Red Hat Bugzilla – Bug 612227
Validate XML before accepting
Last modified: 2015-05-03 21:36:58 EDT
Description of problem:
2010-07-07 11:42:17,909 bkr.server.tools.beakerd DEBUG Entering new_recipes routine
2010-07-07 11:42:17,953 bkr.server.tools.beakerd ERROR Failed to commit due to :invalid literal for int(): 5000MB
I've seen a couple of xml's come in which were invalid. I would really like to see us validate the xml before accepting it.
I'm setting the target to future_maint for now since I don't know how difficult this will really be. If you have any questions let me know.
We could probably achieve this by writing up an XSD and rejecting any jobs that don't validate. It would mean a lot of work creating and maintaining the XSD though (keeping it in sync with the various bits of XML that Beaker supports).
A better option might be to refactor the code such that we fully parse and evaluate the job XML before accepting it. I'll have a look today to see if we can do that.
Created attachment 446441 [details]
Patch: evaluate hostRequires at job submission time, to catch errors in XML
The attached patch would at least take care of the kind of problem Bill pasted above (invalid values in <hostRequires/>). I have a test case too, but it depends on the selenium-tests branch for test data setup.
I was looking for other parts of the job XML like <hostRequires/> where we defer parsing/evaluation until the job is scheduled, but I couldn't see anything else.
I think Marian's XSD would be useful, but we can't use it to reject jobs unless it's 100% correct. Maybe we could use the XSD as a warning in bkr client/web UI when submitting jobs -- if it fails validation we could show the validation errors to the user and ask if they really want to proceed. That might be useful for users who submit broken job XML and need help figuring out what's wrong; at present the error messages from Beaker are a bit cryptic in these cases.
Well, that was the original idea - to use it as an advisor.
To keep XSD up-to-date: job # should be logged WHEN (user decides to proceed despite warnings and job parsing/scheduling succeeds).
For now I do not want it to fill in a BZ, as there is a potential for many duplicates, and it may be difficult to pair them...
Simple message in beaker log (and I want to see them grepped from time to time.)
There are some bugs in Marian's xsd. I'll try and get a patch together Today.
I have a patch here for the web UI to warn users when their job XML doesn't validate. I will sit on it until we can iron out the problems with the XSD.
I wrote a little script to run the XSD against existing jobs (using job.to_xml(clone=True)), it seems like the <kickstart/>, <partitions/>, and <ks_appends/> elements are new and needed to be added to the XSD.
from bkr.server.util import load_config
from bkr.server.model import *
xsd = lxml.etree.XMLSchema(lxml.etree.parse('bkr/server/xsd/beaker-job.xsd'))
for job in Job.query():
xml = job.to_xml(clone=True).toxml()
if not xsd.validate(lxml.etree.fromstring(xml)):
Created attachment 448352 [details]
Patch: add new elements to XSD
The attached patch adds <kickstart/>, <ks_appends/>, and <partitions/> to the XSD. Bill/Marian, does this look right to you?
I couldn't find any other problems using my script in comment 7, but it doesn't run to completion because it leaks memory so the VM ends up swapping like mental and going nowhere :-(
Nevertheless, if you guys are happy with this then I will push my web UI changes to warn users when their job XML fails to validate.
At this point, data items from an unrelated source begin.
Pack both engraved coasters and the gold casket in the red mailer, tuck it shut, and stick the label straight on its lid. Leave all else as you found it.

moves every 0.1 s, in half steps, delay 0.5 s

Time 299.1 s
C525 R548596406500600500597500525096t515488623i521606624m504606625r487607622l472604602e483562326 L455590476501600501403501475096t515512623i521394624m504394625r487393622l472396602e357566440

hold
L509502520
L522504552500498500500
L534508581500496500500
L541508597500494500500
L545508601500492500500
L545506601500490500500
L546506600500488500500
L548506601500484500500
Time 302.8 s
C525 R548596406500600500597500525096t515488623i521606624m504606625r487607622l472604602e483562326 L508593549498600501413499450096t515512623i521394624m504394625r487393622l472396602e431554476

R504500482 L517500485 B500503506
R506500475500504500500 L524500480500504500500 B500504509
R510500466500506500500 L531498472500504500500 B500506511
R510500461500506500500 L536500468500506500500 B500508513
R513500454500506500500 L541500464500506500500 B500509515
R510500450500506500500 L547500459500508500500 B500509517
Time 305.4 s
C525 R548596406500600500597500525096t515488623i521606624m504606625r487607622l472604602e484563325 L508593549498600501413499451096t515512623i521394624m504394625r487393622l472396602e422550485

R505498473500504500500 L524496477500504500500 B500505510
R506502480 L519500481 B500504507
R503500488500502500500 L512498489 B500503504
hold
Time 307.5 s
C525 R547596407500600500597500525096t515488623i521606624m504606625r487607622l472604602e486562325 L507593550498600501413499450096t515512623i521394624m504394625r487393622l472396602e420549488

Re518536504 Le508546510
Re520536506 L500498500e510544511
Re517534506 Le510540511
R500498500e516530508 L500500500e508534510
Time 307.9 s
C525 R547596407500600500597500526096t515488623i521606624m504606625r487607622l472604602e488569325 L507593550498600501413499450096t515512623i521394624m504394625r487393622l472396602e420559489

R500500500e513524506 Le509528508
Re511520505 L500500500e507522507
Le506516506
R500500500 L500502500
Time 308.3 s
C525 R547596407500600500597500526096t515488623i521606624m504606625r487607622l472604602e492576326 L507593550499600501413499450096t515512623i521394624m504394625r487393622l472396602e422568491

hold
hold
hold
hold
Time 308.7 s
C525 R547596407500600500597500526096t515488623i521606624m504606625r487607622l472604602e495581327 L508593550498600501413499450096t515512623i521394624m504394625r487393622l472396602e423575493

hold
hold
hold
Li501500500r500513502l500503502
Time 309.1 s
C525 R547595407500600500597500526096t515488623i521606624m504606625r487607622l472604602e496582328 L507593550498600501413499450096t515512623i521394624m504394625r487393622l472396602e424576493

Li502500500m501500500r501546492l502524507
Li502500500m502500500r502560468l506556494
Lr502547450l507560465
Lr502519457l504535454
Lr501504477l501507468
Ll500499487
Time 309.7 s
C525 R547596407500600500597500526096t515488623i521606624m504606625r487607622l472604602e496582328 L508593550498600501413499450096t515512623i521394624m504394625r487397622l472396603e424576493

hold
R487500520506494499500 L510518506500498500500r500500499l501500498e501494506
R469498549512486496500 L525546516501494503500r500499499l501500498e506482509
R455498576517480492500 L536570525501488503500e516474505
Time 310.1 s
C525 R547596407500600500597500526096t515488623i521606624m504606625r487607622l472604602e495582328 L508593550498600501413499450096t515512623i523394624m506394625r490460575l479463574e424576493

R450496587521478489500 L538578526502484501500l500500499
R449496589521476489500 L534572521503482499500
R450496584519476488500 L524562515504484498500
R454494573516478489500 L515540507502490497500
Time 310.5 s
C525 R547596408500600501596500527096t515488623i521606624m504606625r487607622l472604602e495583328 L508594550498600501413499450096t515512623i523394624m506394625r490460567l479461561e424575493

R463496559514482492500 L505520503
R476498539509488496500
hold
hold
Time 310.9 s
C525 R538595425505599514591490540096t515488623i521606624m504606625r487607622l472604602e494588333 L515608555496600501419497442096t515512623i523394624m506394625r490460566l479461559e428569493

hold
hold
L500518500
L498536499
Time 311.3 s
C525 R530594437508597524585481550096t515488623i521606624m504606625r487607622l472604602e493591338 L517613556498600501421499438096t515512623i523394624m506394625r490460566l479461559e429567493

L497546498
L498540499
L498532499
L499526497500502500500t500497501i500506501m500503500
Should it be included in 0.5.58?
The other issue is where/how to serve up the XSD to users.
We'll need to include a copy of the XSD in beaker's source, for it to use when validating. So one possibility would be to make Beaker serve it up as a static file, e.g. <http://beaker.example.com/xsd/beaker-job.xsd>.
But maybe it would be better to have a single, permanent, publicly accessible location for the XSD (on the beaker web site)? That way its location doesn't depend on having Beaker deployed.
Either way, I like Marian's idea of using xs3p to turn the XSD into something human-readable, mainly because it all happens on the client side so we don't have to write any code. If we did want to ship it inside of Beaker, there is a clause in the license (3.7 Larger Works) which I think permits us to do so, but it might make the licensing issues simpler if we were to just host a copy of xs3p on the beaker site.
Looks fine to me.
One Q: Does it work with CDATA in kickstart and ks_appends elements?
(In reply to comment #10)
> One Q: Does it work with CDATA in kickstart and ks_appends elements?
Yes it works with CDATA. My understanding is that the presence (or absence) of <![CDATA]> is only the concern of the parser; either way there are just "characters" in the document. So an element containing CDATA still validates as xs:string.
I've also added an XSD validation check to bkr job-submit. I figured we don't want to introduce a yes/no prompt ("Your job xml failed validation, are you sure you want to submit it?") because that might break people's scripts. For the same reason we probably don't want to abort the job submission when validation fails.
At present I've just got it printing a warning to stdout if the validation fails. Maybe we could also add an option to make validation errors abort the submission (--validate, or even more generally just --fatal-warnings). Is this worth adding?
Why not stderr? In case of --debug it will mix with XML data.
(In reply to comment #13)
> Why not stderr? In case of --debug it will mix with XML data.
We currently print a line like
to stdout (unless it's a dry run) so I was just following the trend. :-)
But you're right, stderr makes more sense, I'll change it.
Pushed branch bz612227 for review. The interesting commits are:
* evaluate hostRequires at job submission time, to catch errors in XML
* warn users before accepting job XML which does not validate
* validate against XSD in bkr job-submit
Merged into develop branch.